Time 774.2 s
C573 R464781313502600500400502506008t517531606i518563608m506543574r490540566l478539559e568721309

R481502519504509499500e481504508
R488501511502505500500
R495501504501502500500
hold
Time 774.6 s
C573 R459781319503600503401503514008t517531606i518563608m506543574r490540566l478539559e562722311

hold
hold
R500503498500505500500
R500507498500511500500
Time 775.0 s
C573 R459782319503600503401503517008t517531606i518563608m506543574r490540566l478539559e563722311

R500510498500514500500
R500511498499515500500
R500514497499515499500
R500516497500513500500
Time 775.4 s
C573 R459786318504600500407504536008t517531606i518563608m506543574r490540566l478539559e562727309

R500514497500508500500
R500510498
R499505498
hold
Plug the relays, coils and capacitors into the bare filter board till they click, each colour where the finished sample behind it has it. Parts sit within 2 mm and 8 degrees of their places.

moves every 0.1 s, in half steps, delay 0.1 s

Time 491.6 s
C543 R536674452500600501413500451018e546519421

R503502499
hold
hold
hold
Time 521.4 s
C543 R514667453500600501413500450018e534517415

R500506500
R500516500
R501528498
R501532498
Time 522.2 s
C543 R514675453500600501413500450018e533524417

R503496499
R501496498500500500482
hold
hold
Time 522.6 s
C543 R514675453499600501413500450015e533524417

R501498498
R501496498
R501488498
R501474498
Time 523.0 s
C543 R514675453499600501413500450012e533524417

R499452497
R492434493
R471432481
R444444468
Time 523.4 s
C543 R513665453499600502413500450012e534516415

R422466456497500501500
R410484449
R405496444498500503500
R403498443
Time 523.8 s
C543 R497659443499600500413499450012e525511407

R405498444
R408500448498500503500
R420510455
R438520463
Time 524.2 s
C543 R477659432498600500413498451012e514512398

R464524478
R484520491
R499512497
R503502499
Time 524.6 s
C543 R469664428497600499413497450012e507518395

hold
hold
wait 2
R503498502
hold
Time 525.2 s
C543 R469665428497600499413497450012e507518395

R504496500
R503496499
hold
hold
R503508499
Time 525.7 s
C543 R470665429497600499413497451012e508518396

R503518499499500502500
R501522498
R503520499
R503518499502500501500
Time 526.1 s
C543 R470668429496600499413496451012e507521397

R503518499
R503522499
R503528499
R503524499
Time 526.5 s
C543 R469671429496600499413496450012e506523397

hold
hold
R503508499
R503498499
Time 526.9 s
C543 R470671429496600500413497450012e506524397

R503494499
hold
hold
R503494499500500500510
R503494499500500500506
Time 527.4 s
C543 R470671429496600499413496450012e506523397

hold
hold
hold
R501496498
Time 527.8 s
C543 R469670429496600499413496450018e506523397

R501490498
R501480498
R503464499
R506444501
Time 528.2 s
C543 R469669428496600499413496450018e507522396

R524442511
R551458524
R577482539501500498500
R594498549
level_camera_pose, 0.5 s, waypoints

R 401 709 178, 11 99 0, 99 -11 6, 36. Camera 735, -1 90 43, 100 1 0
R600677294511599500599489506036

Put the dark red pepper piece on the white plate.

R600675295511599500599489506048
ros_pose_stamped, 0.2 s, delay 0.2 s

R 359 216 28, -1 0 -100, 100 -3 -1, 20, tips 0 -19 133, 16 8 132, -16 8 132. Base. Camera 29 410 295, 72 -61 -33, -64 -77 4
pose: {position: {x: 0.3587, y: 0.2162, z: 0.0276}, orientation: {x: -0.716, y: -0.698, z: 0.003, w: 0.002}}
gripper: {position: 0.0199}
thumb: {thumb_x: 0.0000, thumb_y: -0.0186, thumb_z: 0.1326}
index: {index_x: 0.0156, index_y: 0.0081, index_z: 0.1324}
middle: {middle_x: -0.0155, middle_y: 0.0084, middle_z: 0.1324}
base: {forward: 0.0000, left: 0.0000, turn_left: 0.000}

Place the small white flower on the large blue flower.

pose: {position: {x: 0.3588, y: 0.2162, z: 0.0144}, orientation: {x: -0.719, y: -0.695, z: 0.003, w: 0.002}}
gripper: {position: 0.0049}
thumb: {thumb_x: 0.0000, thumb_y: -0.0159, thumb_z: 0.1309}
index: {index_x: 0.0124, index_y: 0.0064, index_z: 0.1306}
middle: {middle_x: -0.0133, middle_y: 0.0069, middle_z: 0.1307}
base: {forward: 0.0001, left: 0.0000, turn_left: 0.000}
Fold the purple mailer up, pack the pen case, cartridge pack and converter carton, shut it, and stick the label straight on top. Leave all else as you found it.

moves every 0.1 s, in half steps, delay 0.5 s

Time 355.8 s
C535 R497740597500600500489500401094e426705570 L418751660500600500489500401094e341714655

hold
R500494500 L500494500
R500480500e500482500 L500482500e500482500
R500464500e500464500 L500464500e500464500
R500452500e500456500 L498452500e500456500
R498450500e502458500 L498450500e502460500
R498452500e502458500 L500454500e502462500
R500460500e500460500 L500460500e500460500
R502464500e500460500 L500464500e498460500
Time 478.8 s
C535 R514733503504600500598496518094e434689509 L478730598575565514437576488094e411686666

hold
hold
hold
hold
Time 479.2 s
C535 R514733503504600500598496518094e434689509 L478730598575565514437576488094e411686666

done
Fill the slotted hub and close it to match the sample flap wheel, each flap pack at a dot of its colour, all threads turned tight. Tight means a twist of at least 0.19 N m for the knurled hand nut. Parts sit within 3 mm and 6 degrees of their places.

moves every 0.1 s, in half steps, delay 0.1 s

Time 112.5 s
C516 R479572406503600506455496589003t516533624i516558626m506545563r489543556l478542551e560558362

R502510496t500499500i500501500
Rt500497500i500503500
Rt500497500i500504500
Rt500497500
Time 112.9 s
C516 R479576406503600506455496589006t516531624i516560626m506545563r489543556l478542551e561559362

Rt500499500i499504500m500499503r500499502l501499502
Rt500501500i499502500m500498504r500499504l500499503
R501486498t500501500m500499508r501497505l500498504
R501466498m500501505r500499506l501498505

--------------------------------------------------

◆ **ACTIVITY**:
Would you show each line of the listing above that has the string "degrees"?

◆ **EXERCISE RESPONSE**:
Plug the relays, coils and capacitors into the bare filter board till they click, each colour where the finished sample behind it has it. Parts sit within 2 mm and 8 degrees of their places.
Fill the slotted hub and close it to match the sample flap wheel, each flap pack at a dot of its colour, all threads turned tight. Tight means a twist of at least 0.19 N m for the knurled hand nut. Parts sit within 3 mm and 6 degrees of their places.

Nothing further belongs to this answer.